The Guts n’ Glory of Database Internals: Durability in the real world

time to read 4 min | 729 words

After looking at the challenges involved in ensuring durability, let us see how database engines typically handle that. In general, I have seen three different approaches.

The append only model, the copy-on-write model and journaling. We discussed the append only mode a few times already, the main advantage here is that we always write to the end of the file, and we can commit (and thus make durable), but just calling fsync* on the file after we complete all the writes.

* Nitpicker corner: I’m using fsync as a general term for things like FlushFileBuffers, fdatasync, fsync, etc. I’m focused on the actual mechanics, rather than the specific proper API to use here.

There are some issues here that you need to be aware of, though. A file system (and block devices in general) will freely re-order writes as they wish, so the following bit of code:

image

May not actually do what you expect it to do. It is possible that during crash recovery, the second write was committed to disk (fully valid and functioning), but the first write was not. So if you validate just the transaction header, you’ll see that you have a valid bit of data, while the file contains some corrupted data.

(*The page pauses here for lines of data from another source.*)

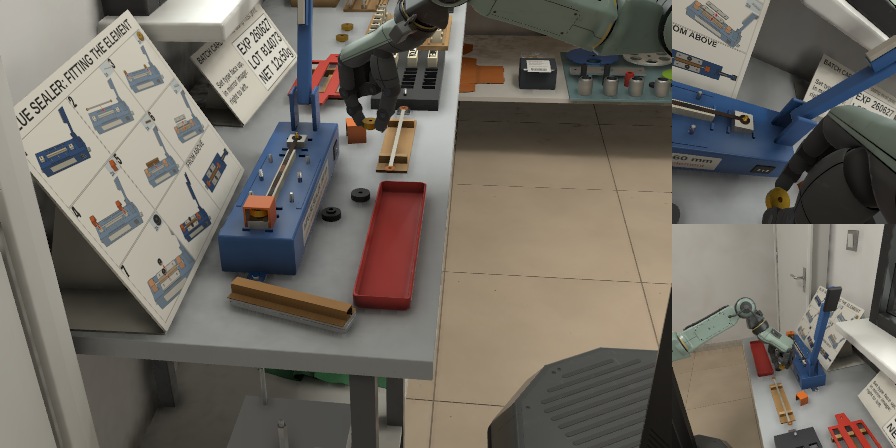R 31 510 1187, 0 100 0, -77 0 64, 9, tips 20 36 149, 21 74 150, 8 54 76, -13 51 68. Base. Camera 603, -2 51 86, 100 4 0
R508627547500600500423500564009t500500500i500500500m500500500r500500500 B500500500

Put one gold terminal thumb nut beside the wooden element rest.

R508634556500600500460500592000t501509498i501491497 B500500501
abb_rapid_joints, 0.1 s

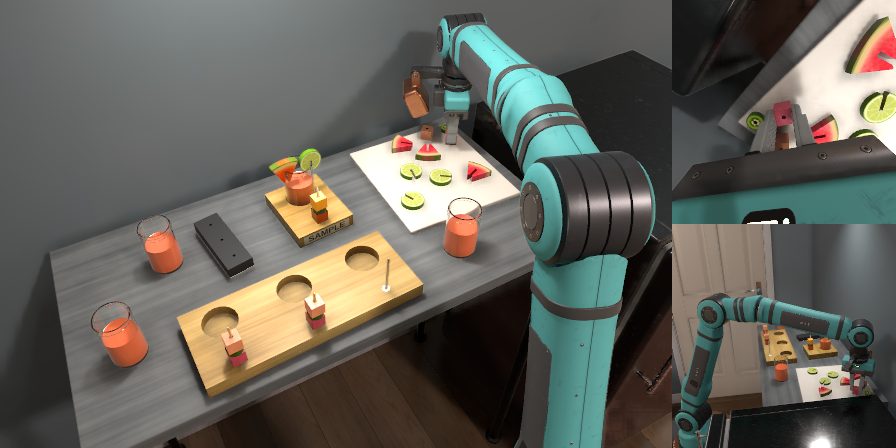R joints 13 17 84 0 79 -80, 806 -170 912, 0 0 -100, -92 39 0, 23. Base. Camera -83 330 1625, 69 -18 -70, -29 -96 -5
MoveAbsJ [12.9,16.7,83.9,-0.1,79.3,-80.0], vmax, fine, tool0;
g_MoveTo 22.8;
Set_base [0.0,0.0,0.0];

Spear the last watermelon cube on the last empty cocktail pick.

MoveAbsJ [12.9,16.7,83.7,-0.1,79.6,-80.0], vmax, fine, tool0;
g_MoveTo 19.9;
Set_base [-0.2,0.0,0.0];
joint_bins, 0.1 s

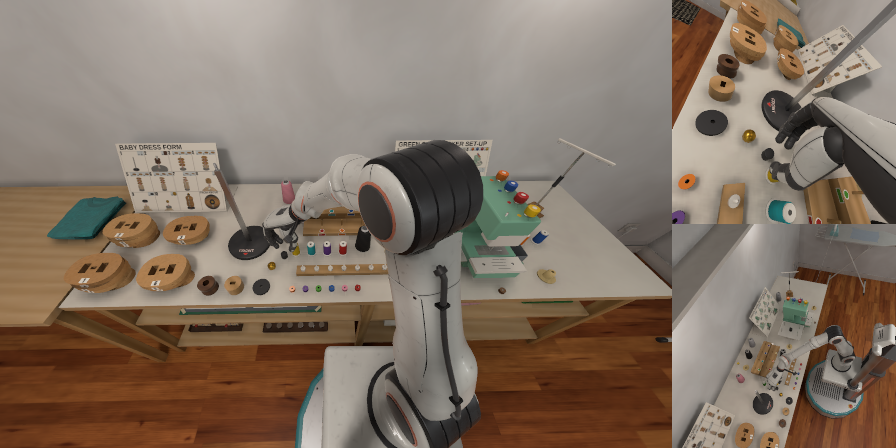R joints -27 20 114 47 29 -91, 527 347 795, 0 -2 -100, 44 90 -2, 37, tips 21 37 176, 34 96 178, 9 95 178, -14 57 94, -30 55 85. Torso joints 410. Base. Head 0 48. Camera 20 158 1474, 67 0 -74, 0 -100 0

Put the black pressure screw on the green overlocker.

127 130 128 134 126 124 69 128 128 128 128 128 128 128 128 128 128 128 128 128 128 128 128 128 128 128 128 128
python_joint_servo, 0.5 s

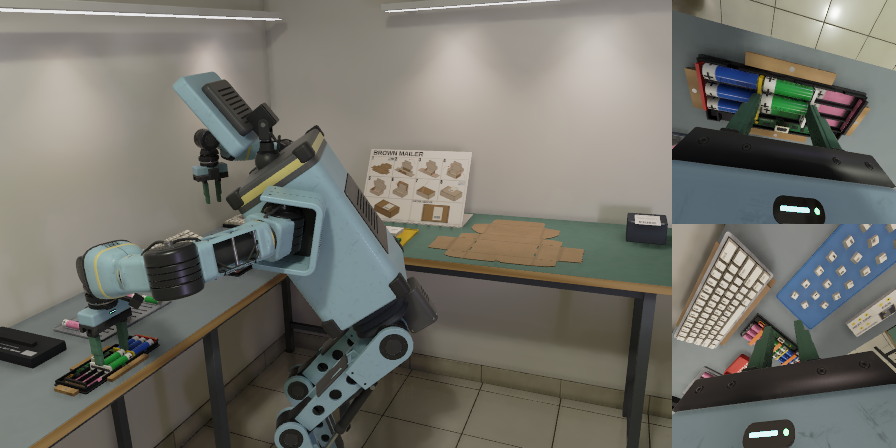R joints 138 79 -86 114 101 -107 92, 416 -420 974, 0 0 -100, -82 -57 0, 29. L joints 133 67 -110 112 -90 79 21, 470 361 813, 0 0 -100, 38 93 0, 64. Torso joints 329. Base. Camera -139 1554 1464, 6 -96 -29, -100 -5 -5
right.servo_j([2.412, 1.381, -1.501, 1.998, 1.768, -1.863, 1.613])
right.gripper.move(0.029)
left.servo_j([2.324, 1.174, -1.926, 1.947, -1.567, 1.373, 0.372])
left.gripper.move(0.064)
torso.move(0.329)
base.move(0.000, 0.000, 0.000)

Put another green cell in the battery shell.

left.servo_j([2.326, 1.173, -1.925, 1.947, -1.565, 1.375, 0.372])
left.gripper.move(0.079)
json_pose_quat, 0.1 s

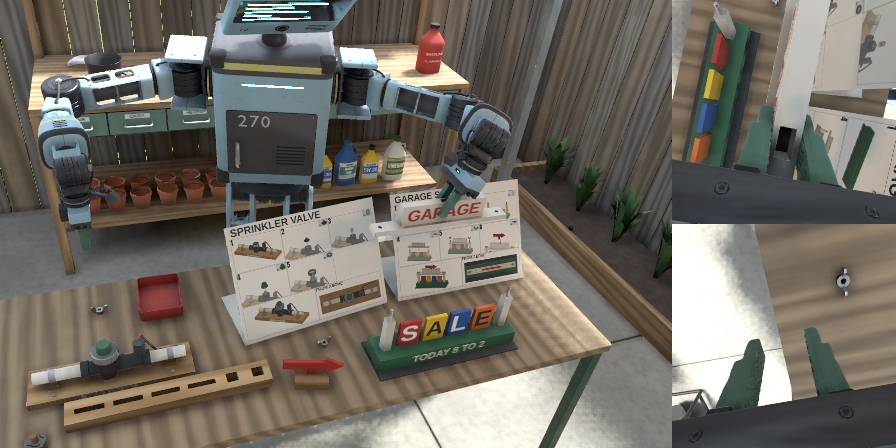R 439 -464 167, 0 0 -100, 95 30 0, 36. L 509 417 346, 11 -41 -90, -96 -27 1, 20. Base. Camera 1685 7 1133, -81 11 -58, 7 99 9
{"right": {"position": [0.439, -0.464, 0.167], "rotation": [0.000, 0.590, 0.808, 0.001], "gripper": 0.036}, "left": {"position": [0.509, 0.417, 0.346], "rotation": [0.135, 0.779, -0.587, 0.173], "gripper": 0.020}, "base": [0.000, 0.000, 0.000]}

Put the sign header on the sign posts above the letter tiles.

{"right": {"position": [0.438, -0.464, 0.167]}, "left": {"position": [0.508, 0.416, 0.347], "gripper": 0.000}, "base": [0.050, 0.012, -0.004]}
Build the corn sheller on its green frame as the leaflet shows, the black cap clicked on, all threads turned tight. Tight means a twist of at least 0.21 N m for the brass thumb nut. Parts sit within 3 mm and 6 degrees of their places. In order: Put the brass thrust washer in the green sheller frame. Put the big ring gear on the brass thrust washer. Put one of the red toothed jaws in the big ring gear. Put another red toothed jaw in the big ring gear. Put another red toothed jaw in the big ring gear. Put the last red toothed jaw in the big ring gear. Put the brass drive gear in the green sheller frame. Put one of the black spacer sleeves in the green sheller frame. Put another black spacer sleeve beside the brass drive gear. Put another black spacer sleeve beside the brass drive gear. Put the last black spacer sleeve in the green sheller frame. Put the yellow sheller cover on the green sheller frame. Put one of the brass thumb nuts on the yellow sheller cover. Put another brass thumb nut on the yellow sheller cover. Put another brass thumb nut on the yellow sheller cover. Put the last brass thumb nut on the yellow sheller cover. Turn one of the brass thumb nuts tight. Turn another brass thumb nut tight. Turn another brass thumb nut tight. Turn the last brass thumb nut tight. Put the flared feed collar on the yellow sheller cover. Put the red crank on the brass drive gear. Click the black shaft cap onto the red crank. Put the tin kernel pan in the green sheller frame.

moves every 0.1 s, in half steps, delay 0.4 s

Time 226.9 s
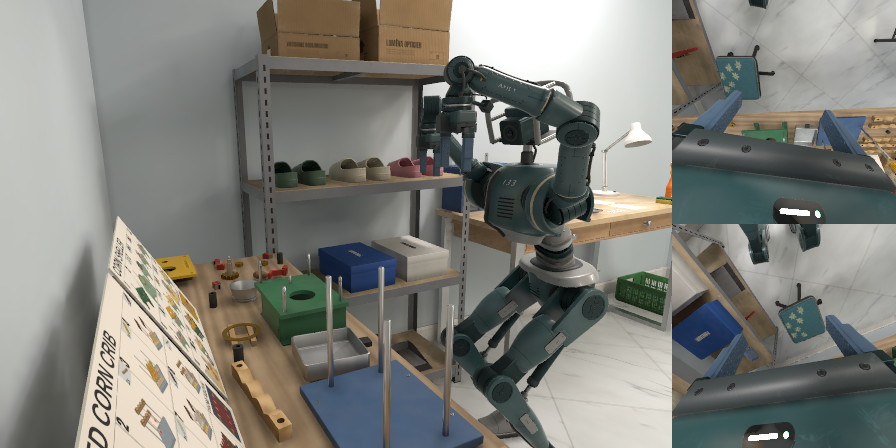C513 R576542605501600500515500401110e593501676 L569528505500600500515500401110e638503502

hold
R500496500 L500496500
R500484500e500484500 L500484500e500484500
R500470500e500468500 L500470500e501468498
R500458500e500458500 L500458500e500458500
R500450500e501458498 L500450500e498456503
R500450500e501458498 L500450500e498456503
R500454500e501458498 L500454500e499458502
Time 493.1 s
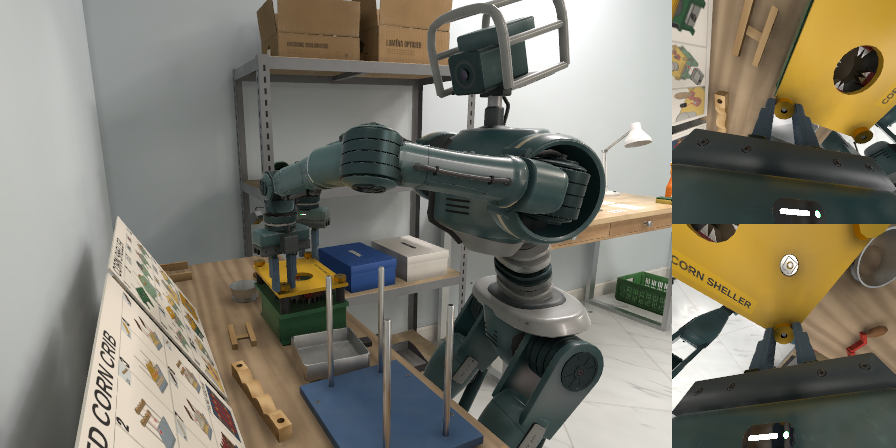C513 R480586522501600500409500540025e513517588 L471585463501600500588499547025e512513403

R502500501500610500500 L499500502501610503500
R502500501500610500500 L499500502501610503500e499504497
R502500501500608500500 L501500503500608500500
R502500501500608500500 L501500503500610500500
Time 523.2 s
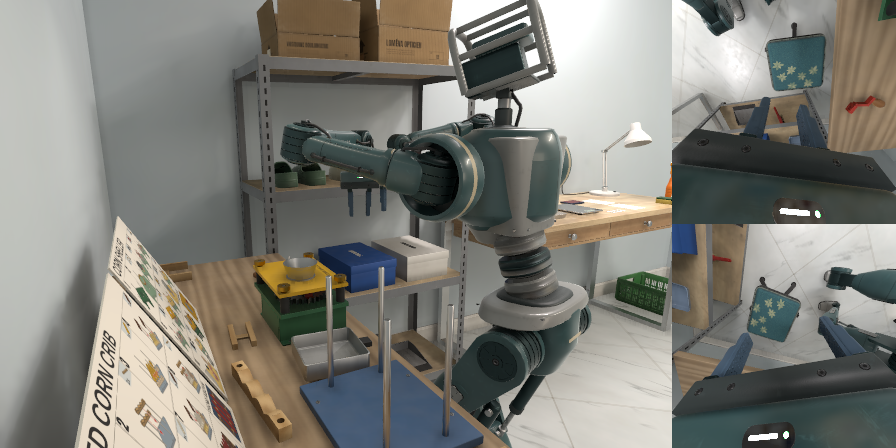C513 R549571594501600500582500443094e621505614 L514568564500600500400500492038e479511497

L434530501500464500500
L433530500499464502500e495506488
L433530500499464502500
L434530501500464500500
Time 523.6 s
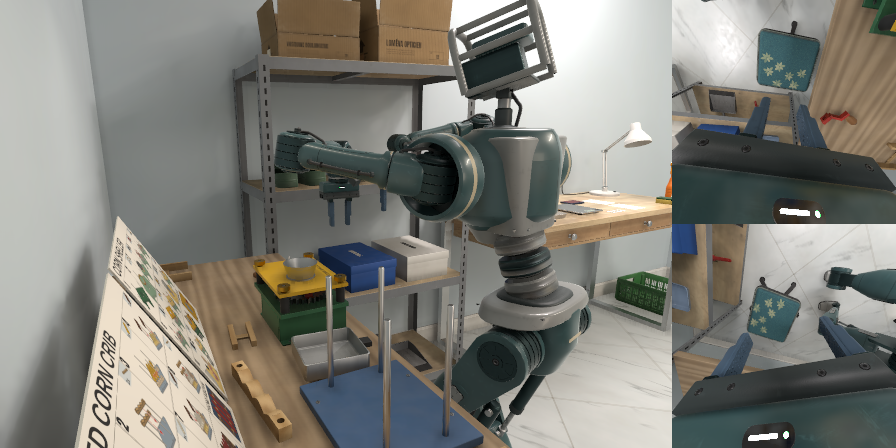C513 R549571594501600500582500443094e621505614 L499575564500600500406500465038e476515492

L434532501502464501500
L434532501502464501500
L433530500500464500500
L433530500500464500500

The other alternative is to copy-on-write, instead of modifying the data in place, we write it (typically at the end of the file), fsync that, then point to the new location from a new file, and fsync that in turn. Breaking it apart into two fsyncs means that it is much more costly, but it also forces the file system to put explicit barriers between the operations, so it can’t reorder things. Note that you can also do that on a single file, with fsync between the two operations. But typically you use that on separate files.

Finally, we have the notion of explicit journaling. The idea is that you dedicate a specific file (or set of files), and then you can just write to them as you go along. Each transaction you write is hashed and verified, so both the header and the data can be checked at read time. And after every transaction, you’ll fsync the journal, which is how you commit the transaction.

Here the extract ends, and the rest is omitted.